Moreover, would be possible to consider more performance degradation parameters such as pointing errors for future works?
Author Response
Thank you extremely much for your positive comments regarding our manuscript entitled “Testbed emulator of satellite-to-ground FSO downlink affected by atmospheric seeing including scintillations and clouds”. We highly appreciate the time and the effort to provide us with such valuable and helpful remarks regarding our research article. We have carefully evaluated and answered to all of the them. We also implemented the proposed improvements in our manuscript. Finally, all revisions to the manuscript are marked up using the “Track Changes” function.
- Why authors decide to emulate satellite links? is it possible to use the specific hardware for other channels? for terrestrial links for example, etc.

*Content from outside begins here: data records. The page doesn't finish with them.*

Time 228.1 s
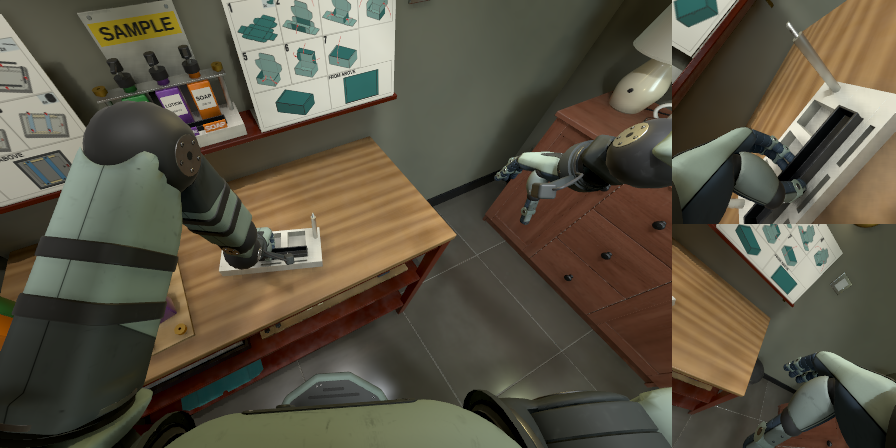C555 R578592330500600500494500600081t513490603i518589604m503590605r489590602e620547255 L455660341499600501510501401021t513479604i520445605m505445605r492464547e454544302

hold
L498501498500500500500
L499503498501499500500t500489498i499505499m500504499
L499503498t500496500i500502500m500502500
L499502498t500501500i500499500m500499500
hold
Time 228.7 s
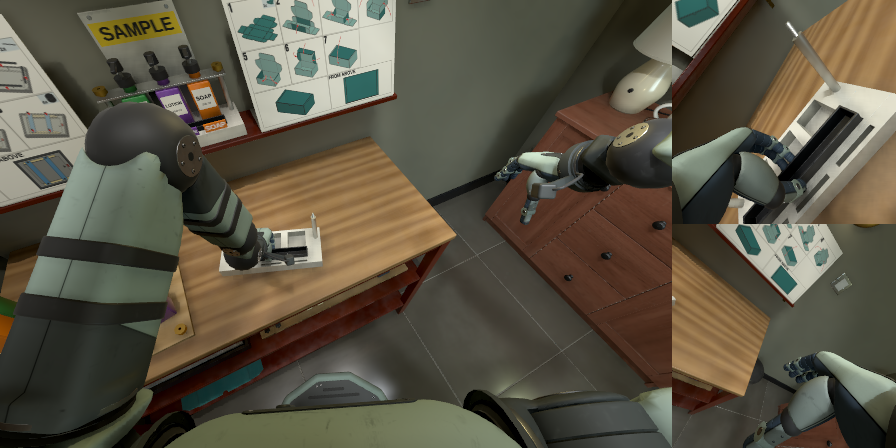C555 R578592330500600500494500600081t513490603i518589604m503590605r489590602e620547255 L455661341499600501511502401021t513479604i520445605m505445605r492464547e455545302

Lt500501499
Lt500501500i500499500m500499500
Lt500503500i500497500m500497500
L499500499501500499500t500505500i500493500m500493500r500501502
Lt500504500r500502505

Author response: Thank you very much for your comment. This is certainly a very important remark. In the submitted manuscript a related remark (the specific hardware was used for characterization of deep space FSO links) appeared in Section 1. In the revised version, we have used the reviewer’s comment (thank you) and extended the remark accordingly. Similar to clouds, the provided hardware can be used for emulation of fog effect which is the most important regarding terrestrial links.
Author action: We updated the manuscript by adding that that the provided hardware emulates well also terrestrial FSO links which are mainly degraded due to fog effect. (line 113)

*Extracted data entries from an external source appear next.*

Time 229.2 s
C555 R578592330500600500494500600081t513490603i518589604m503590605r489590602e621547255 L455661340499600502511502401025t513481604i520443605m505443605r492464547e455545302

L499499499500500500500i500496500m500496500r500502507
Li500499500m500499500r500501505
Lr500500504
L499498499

- Even the statistical distributions Lognormal and Gamma-Gamma represent a wide range of turbulence conditions, why authors considered these two specific distributions? Could any other distribution of the known ones be used?
Author response: Thank you very much for your comment! It is completely right that there are other statistical distributions used for atmospheric turbulence modelling. Such a model is M or Málaga distribution that is a generalized statistical model which covers all types of irradiance fluctuation conditions in the presence of atmospheric turbulence. While Malaga model is well proven and possesses number of advantages including closed-form and mathematically-tractable expressions, Lognormal and Gamma-Gamma modeling is very well presented in the literature with possibility for straightforward implementation in all types of FSO scenarios.
Author action: A few sentences discussing this issue are now added. In particular, the irradiance fluctuation due to atmospheric Cn2 parameter are modelled with number of statistical distribution. While new generalized statistical models such as Malaga distribution exist, hereby a straightforward modeling based on Log-Normal and Gamma-gamma distribution is applied. (line 221)
- Moreover, would be possible to consider more performance degradation parameters such as pointing errors for future works?
Author response: This is an important issue. In general, along with atmospheric effects, FSO channel modeling includes other problems such as pointing errors, background noise, etc. While the current work is focus on atmospheric effects, future works will consider also other issues including pointing errors.
Author action: We updated the manuscript with the necessary clarification which addresses the issue accordingly. (line 465)
Reviewer 2 Report
Hi, I have no critical comments to make. The paper is very well structured. There is still scope of improving the language quality of the paper.
Author Response
Thank you extremely much for your positive comment regarding our manuscript entitled “Testbed emulator of satellite-to-ground FSO downlink affected by atmospheric seeing including scintillations and clouds”. We highly appreciate the time and the effort to provide us with such valuable and helpful remark regarding our research article. All revisions to the manuscript are marked up using the “Track Changes” function.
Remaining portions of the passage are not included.